18.47 Uhr, Gärtnerplatz, München: Monsta statt Monster
Eine Gruppe von Menschen sitzt auf den Bänken am Gärtnerplatz, vielleicht zehn oder 15 Personen, College-Jacken, diejenigen, die Basecap tragen, haben den Schirm nach hinten gedreht. Sie hören ziemlich laut Monsta von Culcha Candela, haben Bier, Chips und Wodka Gorbatschow dabei.

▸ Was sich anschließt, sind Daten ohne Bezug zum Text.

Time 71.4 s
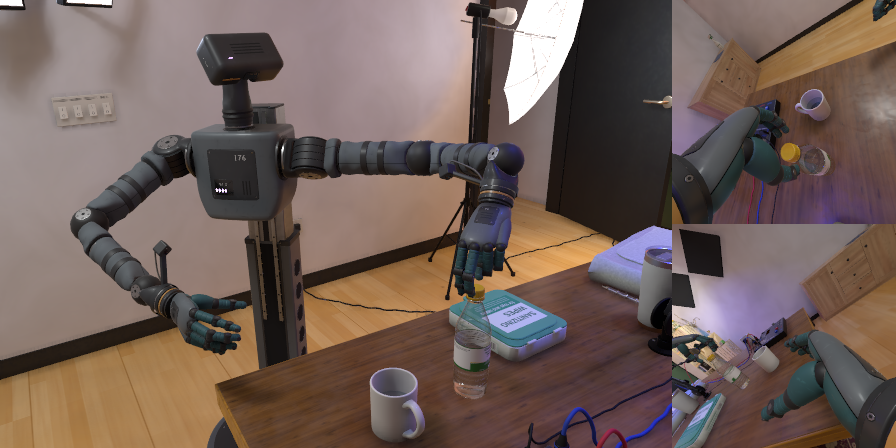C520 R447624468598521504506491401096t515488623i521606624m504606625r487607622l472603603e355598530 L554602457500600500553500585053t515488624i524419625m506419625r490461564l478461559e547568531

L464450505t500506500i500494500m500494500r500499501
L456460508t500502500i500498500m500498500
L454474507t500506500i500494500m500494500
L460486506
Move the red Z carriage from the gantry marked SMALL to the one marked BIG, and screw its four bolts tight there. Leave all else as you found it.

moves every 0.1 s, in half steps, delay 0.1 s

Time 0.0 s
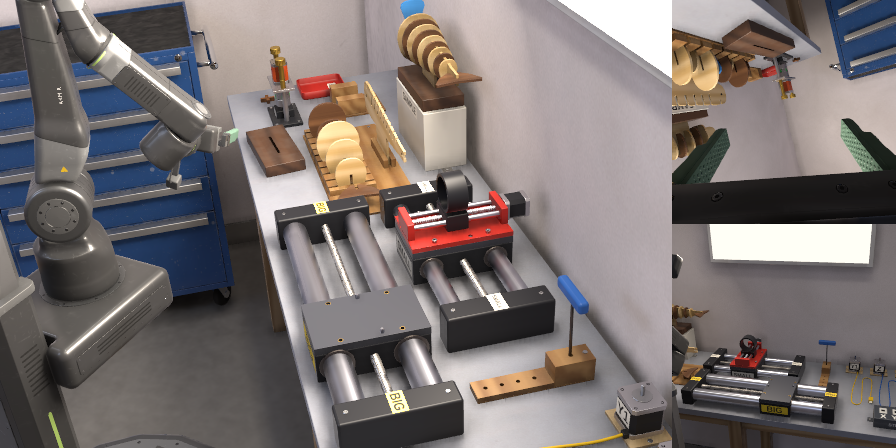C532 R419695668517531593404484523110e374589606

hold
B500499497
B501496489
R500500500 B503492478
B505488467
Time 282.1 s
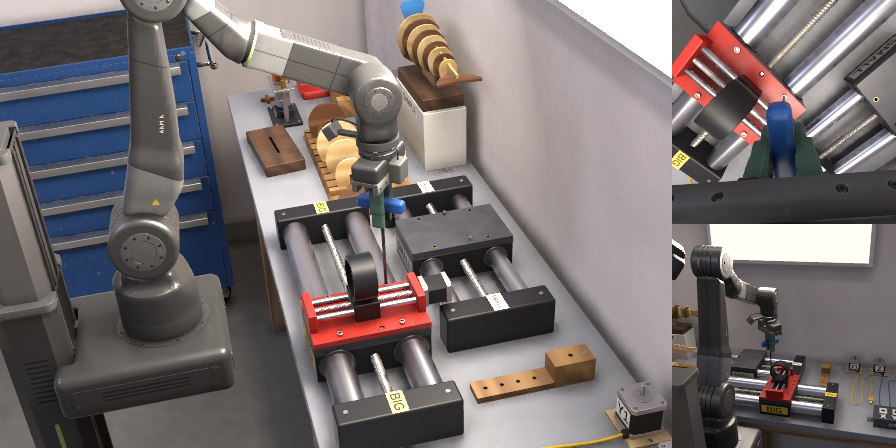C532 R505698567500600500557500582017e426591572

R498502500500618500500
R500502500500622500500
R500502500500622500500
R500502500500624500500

Verkleidet ist hier niemand, Monster gibt es nur in der Musikbox. Der runde Platz, den Politiker im Sommer "Corona-Hotspot" genannt und daraufhin ein Alkoholverbot ausgesprochen haben, ist ansonsten recht leer, obwohl es bestimmt noch 15 Grad hat. An einem Samstag ohne Pandemie und würden sich hier Hunderte Menschen tummeln. Heute verteilen sich nur wenige Rentner mit ihren Fahrrädern auf die übrigen Bänke. Vor ein paar Wochen noch war der Gärtnerplatz am Wochenende so voll, dass Menschen aus Kühltruhen kaltes Bier verkauft haben. Am letzten Oktobertag, zwei Stunden vor der Sperrstunde, ist hier kaum etwas los.
19.27 Uhr, auf der Zeil, Frankfurt: Wie in einem Film
Frankfurts größte Shoppingmeile ist gut, also tausendfach besucht. Hier verordnete die Stadt schon vor Wochen eine Maskenpflicht sogar im Freien. Ungefähr 50 Prozent halten sie ein. 30 davon halten sie ab der Nase für unnötig. Und die Polizei? Ist groß präsent, mit mehreren Mannschaftswagen herumrollend und zu Fuß patrouillierend. Immer mal wieder selektiv ermahnend, die Masken aufzuziehen. Ihre Körpersprache wirkt dabei manchmal strikt, manchmal fast entschuldigend. "Maske auf! Und Alkohol ist hier auch verboten!", rufen sie beispielsweise zwei Männer mittleren Alters zur Ordnung. Ein maskenloser Greis schaut ihnen gebannt dabei zu, ebenso der maskenlose Teenager, der nebenbei Chips futtert, als würde er einen Film glotzen.
20.12 Uhr, Glockenbachviertel, München: Alle wollen noch mal
Es ist nicht leicht, an diesem Abend einen freien Tisch in einem der Restaurants im Glockenbachviertel zu bekommen. Alle wollen noch einmal ausgehen, solange sie noch können. Der Kellner im mediterranen Restaurant läuft von Tisch zu Tisch und verkündet immer das Gleiche: "Wir machen jetzt die letzte Essensrunde. Wer noch etwas bestellen will: dann jetzt." Elf Minuten später wiederholt er seine Ansage, diesmal für Getränke. Um 20.40 Uhr verteilt er ungefragt die Rechnungen, geht von Tisch zu Tisch, es ginge nicht anders, sagt er. In München gilt die Sperrstunde bereits ab 21 Uhr. Und hier wird sie eingehalten, eine Minute nach neun Uhr wird die Musik abgestellt, der Kellner sagt zu einem Paar, das noch nicht aufgestanden ist: "Wenn wir eine Kontrolle haben, dann bekommen wir Stress." Vier Minuten später verlassen die letzten Gäste das Restaurant.